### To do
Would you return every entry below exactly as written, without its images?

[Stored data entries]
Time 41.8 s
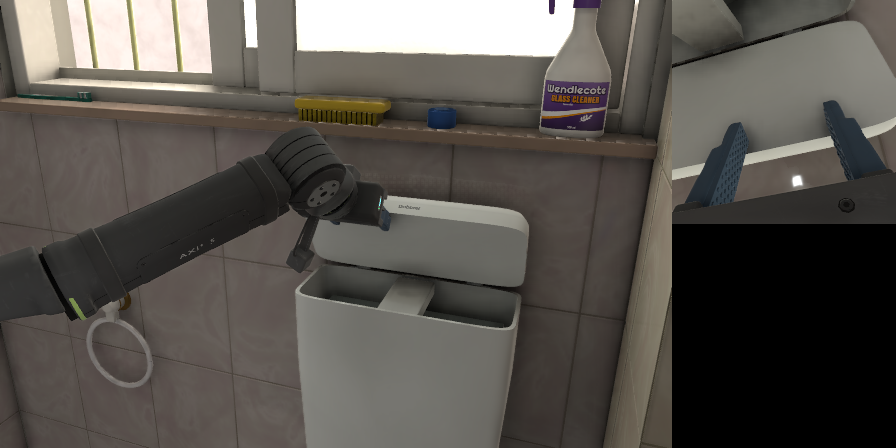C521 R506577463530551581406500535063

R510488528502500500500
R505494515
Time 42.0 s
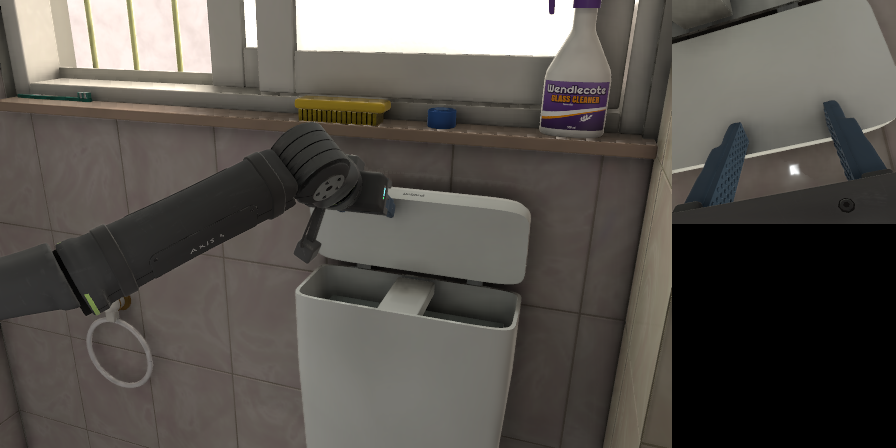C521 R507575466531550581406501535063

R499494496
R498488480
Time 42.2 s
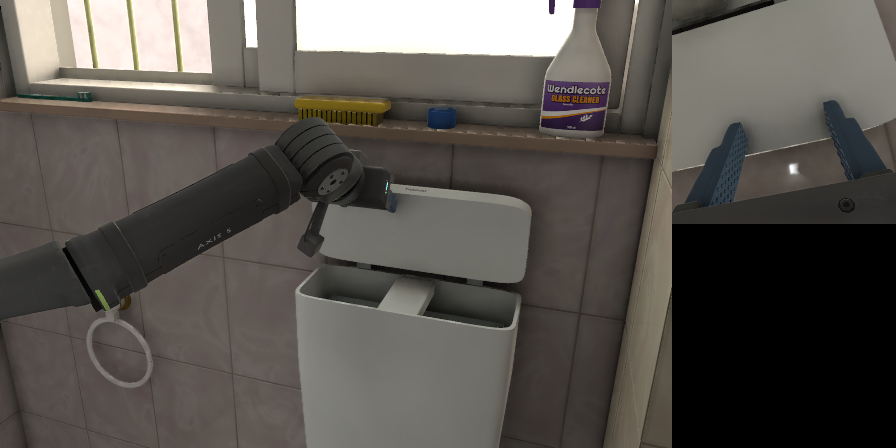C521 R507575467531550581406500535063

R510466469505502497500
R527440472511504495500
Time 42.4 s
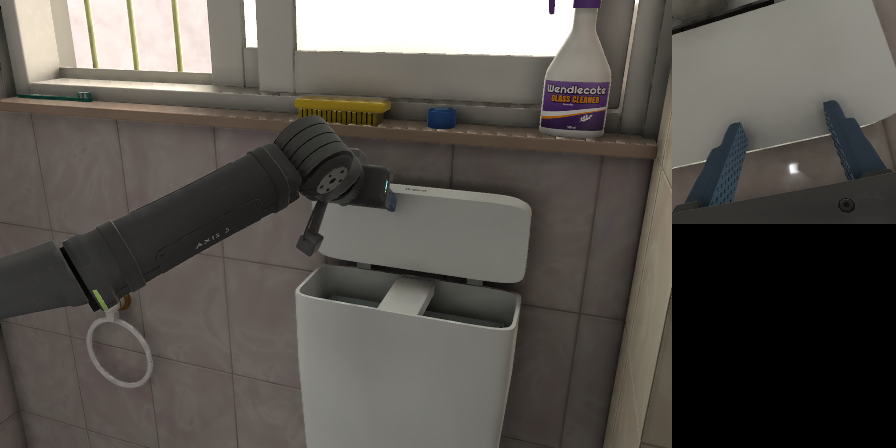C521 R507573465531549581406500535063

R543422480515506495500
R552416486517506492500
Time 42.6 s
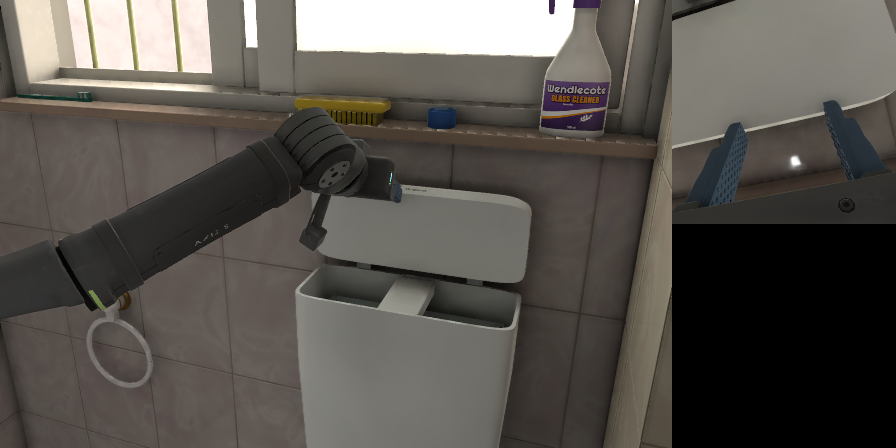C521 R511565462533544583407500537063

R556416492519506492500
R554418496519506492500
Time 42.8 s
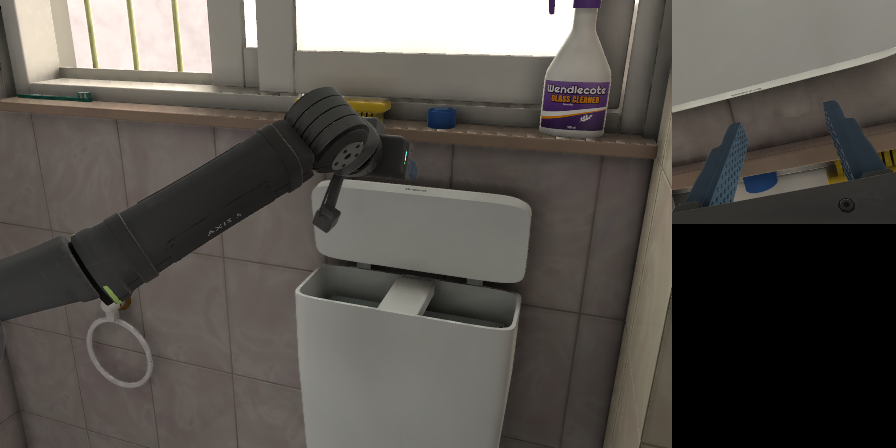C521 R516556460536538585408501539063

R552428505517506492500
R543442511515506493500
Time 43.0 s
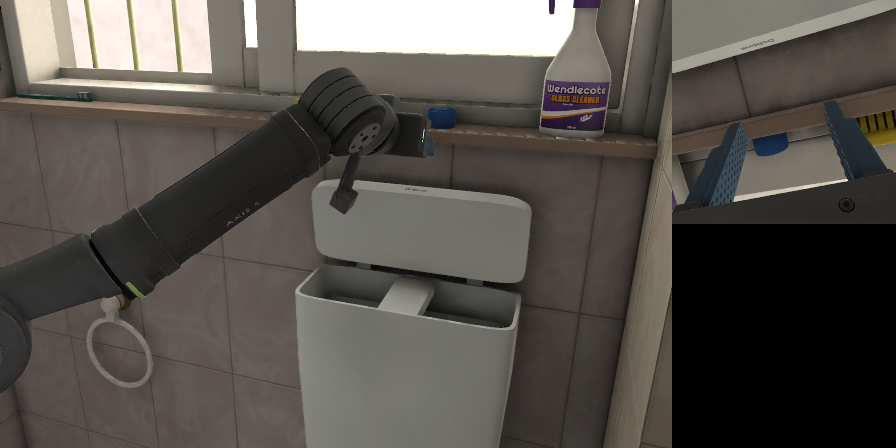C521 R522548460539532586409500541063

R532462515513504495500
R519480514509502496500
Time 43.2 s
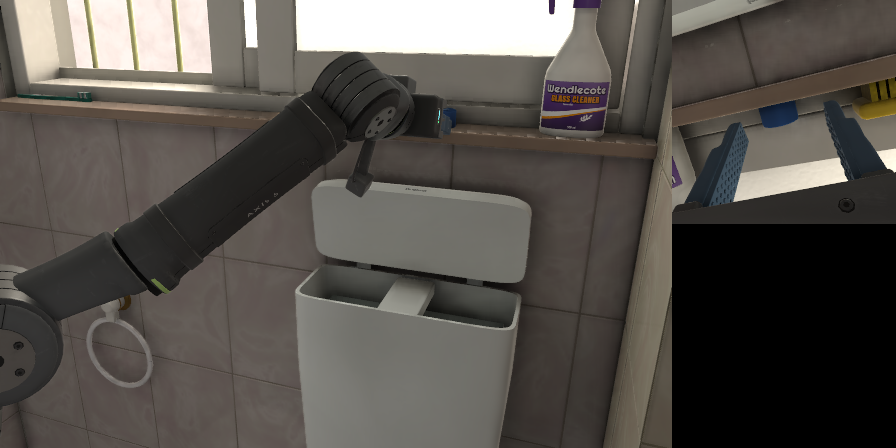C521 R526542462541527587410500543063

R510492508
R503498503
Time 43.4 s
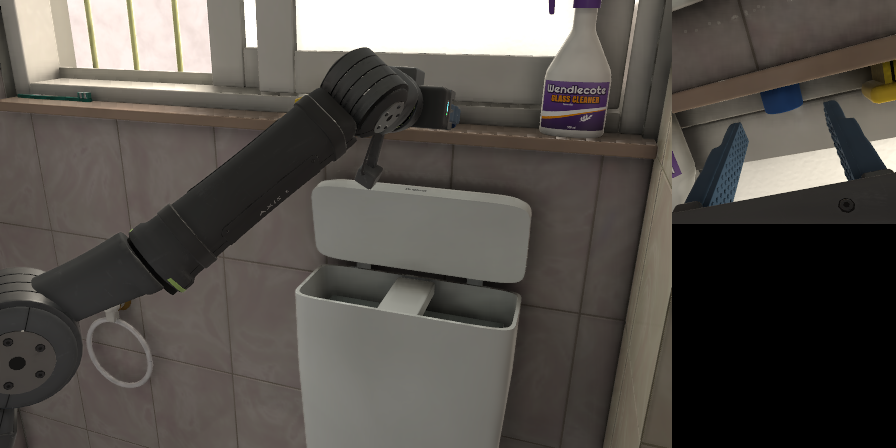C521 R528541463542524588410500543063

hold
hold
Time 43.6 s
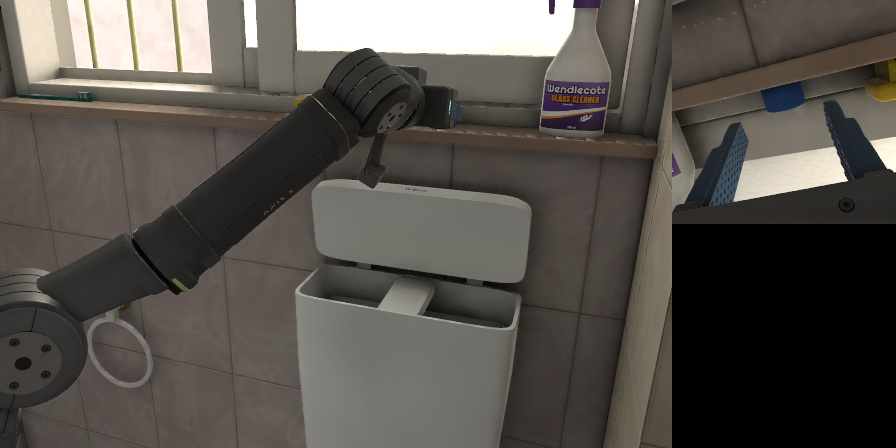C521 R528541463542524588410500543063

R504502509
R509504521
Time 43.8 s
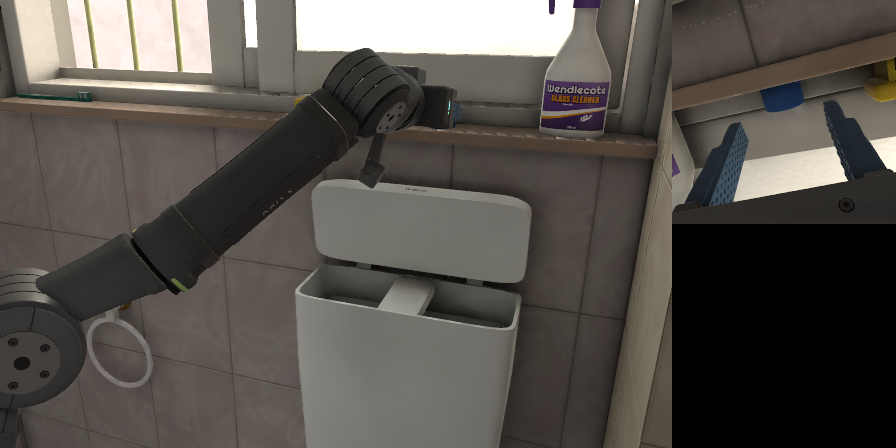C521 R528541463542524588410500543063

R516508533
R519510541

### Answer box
Time 41.8 s
C521 R506577463530551581406500535063

R510488528502500500500
R505494515
Time 42.0 s
C521 R507575466531550581406501535063

R499494496
R498488480
Time 42.2 s
C521 R507575467531550581406500535063

R510466469505502497500
R527440472511504495500
Time 42.4 s
C521 R507573465531549581406500535063

R543422480515506495500
R552416486517506492500
Time 42.6 s
C521 R511565462533544583407500537063

R556416492519506492500
R554418496519506492500
Time 42.8 s
C521 R516556460536538585408501539063

R552428505517506492500
R543442511515506493500
Time 43.0 s
C521 R522548460539532586409500541063

R532462515513504495500
R519480514509502496500
Time 43.2 s
C521 R526542462541527587410500543063

R510492508
R503498503
Time 43.4 s
C521 R528541463542524588410500543063

hold
hold
Time 43.6 s
C521 R528541463542524588410500543063

R504502509
R509504521
Time 43.8 s
C521 R528541463542524588410500543063

R516508533
R519510541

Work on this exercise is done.